As their astounding survival suggests, books of hours were owned by many individuals, not just the elite or the Christian clergy, as was typical of other surviving books in Europe from centuries ago. Musicologists have scarcely paid attention to books of hours because they lack musical notation. Art historians, on the other hand, have had a major stake in this genre, on account of some of the fascinating and intricate images that were sometimes included in these books. But the reenactment of liturgies—not gazing at images—was at the heart of one’s experience with a book of hours. And those liturgies present texts that transmit a rich sound experience that a trained musicologist can quickly ascertain and uncover.
What would you like to see more of in music-related scholarship right now?
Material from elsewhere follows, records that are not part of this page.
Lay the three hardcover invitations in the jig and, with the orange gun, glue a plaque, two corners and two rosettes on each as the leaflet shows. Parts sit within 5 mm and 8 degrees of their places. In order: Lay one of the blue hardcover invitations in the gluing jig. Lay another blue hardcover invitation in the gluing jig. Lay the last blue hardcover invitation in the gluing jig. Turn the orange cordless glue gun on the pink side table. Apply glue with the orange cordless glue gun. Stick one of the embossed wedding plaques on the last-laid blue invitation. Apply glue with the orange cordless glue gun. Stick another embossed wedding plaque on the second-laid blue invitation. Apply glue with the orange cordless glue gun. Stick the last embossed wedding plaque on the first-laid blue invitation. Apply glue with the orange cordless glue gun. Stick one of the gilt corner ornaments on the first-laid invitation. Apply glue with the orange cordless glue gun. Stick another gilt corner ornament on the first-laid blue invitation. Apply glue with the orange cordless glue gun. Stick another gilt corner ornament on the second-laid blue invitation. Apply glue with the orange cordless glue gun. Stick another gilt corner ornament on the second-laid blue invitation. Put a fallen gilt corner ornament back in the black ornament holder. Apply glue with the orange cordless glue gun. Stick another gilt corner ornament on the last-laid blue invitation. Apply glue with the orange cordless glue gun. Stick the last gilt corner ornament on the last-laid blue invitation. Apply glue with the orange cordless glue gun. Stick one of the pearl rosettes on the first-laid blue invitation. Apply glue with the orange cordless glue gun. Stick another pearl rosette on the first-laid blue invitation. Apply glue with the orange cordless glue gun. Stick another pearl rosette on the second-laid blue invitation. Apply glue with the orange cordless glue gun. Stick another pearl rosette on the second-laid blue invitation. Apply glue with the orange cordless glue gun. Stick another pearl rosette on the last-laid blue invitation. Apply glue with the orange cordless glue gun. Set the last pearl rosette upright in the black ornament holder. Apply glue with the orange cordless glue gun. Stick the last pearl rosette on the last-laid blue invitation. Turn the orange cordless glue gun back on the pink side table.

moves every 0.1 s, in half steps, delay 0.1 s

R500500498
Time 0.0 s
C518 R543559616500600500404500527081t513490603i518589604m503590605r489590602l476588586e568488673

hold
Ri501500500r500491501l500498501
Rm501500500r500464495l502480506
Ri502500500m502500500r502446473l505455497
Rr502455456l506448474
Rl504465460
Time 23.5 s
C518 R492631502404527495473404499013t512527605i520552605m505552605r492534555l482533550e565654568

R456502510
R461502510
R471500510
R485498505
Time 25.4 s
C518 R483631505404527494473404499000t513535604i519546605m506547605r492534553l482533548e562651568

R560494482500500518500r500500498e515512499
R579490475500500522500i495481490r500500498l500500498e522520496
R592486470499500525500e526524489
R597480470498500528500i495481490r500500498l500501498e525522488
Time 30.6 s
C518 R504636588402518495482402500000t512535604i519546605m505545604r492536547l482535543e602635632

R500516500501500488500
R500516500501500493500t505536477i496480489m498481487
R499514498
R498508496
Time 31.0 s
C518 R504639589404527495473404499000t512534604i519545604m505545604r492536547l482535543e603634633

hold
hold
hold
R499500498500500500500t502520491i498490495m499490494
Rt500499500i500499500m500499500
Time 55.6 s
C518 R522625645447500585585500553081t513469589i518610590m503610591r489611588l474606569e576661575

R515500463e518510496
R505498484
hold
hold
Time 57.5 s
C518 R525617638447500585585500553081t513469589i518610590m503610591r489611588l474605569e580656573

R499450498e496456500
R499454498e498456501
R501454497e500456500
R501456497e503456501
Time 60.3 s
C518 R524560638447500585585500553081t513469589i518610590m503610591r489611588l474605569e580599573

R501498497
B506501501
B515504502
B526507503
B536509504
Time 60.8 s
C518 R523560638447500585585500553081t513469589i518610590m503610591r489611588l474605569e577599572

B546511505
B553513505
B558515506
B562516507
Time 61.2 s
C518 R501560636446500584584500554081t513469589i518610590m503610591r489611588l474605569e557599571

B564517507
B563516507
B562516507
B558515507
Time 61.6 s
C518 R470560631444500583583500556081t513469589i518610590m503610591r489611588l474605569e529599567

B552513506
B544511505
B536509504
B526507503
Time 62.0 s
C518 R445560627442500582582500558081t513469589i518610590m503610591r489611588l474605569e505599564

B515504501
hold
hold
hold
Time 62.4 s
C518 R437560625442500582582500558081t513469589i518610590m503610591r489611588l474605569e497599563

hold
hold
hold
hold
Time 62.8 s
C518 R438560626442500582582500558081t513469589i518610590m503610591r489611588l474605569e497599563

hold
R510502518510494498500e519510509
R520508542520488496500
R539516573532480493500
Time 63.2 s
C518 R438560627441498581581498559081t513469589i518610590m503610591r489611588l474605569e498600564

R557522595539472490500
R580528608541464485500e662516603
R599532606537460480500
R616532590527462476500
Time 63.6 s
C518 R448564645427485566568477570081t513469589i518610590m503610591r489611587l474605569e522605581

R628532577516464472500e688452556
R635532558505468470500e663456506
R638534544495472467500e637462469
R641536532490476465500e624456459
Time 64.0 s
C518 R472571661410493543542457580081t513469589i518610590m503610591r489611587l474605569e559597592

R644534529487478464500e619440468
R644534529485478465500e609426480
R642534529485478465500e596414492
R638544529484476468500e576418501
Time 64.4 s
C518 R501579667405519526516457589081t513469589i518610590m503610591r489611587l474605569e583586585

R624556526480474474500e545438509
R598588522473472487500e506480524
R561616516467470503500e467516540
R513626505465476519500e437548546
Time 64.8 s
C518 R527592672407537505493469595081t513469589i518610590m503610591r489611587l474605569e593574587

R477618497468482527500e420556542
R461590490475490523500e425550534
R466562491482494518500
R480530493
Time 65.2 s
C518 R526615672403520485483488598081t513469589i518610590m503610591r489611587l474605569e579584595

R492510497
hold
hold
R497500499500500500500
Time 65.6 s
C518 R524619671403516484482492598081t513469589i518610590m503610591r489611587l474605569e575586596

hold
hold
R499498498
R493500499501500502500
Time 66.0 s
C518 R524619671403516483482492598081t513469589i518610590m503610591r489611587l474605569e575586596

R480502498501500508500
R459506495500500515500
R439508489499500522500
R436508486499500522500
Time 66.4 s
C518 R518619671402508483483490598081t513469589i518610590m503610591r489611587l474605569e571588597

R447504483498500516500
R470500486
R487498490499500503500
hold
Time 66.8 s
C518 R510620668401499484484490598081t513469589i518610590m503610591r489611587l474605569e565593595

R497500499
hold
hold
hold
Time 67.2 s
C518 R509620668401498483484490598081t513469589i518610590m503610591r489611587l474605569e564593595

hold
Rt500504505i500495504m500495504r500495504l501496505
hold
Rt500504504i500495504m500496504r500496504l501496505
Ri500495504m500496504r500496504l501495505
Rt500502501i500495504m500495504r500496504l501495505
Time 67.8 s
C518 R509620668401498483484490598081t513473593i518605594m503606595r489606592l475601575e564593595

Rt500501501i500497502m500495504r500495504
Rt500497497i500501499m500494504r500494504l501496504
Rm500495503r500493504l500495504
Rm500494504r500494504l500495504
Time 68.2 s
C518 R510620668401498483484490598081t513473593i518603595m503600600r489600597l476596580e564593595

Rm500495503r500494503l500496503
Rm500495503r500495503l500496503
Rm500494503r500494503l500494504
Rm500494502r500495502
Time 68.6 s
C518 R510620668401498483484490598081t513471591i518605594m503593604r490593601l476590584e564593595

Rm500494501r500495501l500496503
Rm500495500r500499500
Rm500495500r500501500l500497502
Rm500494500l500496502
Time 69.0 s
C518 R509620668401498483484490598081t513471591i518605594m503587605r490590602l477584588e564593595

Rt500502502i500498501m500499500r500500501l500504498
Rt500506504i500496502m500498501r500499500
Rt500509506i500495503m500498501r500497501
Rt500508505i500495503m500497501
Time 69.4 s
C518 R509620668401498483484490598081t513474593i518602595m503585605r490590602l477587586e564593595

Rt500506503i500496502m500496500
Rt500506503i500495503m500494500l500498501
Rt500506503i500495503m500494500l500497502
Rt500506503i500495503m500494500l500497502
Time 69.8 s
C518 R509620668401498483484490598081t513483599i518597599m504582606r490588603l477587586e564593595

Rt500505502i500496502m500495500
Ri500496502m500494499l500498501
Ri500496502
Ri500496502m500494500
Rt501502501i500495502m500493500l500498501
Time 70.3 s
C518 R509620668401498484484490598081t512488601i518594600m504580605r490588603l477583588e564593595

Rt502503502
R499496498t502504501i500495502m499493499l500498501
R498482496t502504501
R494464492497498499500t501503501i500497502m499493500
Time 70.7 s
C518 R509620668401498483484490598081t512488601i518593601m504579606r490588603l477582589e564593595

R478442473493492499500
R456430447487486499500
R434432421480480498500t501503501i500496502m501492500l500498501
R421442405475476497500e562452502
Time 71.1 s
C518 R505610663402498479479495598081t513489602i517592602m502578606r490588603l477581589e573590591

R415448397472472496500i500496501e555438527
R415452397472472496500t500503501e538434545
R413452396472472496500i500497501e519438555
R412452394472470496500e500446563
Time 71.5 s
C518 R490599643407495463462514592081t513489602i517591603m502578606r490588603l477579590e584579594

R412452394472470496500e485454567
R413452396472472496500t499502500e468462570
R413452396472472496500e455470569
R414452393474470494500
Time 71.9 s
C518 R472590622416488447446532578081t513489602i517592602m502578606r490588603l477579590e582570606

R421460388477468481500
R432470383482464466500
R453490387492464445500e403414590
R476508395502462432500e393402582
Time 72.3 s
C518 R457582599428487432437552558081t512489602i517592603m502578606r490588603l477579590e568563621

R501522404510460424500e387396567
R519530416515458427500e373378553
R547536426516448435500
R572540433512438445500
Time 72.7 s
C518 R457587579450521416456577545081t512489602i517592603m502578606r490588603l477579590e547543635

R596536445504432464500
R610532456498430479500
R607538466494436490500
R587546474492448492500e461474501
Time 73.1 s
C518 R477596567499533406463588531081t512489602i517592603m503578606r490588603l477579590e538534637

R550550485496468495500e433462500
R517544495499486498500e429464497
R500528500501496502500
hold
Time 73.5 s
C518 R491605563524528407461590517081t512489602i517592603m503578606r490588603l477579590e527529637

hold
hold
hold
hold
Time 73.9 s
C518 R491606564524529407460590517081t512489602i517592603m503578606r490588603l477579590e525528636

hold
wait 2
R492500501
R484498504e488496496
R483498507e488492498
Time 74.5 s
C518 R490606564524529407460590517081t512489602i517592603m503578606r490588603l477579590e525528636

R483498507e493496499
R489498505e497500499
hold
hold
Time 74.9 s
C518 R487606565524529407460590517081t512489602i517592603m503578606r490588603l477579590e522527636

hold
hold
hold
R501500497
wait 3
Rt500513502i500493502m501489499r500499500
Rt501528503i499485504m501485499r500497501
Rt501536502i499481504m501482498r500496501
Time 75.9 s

The field is blossoming in all directions at once, with all kinds of new critical perspectives brought to global repertories past and present. I guess I would like to see the disciplines on musicology, ethnomusicology, and music theory just become “musicology” or “music studies,” instead of remaining in old, rigid silos.
What’s your favorite part of the work you do in music?
I like teaching students who have some interest already in Gregorian plainchant or Renaissance polyphony. I also enjoy developing concert programs for Schola Antiqua. It doesn’t seem like enough to simply perform ancient music uncritically. There needs to be some kind of angle or truth that emerges in programming for our own historical moment. I welcome that opportunity in these fragile times.
What’s one tip that you’d give a student considering a life in music scholarship starting out right now?
Everyone loves music. And if you find yourself becoming an expert in one area of music, by all means pursue it to its fullest. However, if you thirst for understanding many dissimilar kinds of musics (say, early opera, French romantic organ, bebop, and gamelan music) and love writing about them, musicology could be for you.
What artist or trend are you most interested in right now?
Probably music and healing. I have edited the Eastman Case Studies series for the last seven years. In the series, we shine a light on issues in the contemporary music landscape and frame them as management scenarios for class discussion. Of the 22 case studies I personally wrote, I was most moved by the Phoenix Symphony’s partnership with Arizona State University’s College of Nursing and Health Innovation and the Banner Alzheimer’s Institute. In multiple phases of a research trial, symphony members were paid to develop custom programs and perform live music for patients with advanced stages of dementia who were living in long-term care facilities. I saw up close the promise that music can have for saving and extending lives of our most vulnerable citizens. I was also glad to see the documentary Alive Inside (2014) bring this kind of idea to a wider public.
What was the best music / video or film / book you’ve enjoyed in the past 12 months?
This medieval and Renaissance music historian has been listening to a lot of Bill Evans during the pandemic. Most of this is driven by my 15-year-old son’s obsession with jazz. I was also moved by the movie Coda!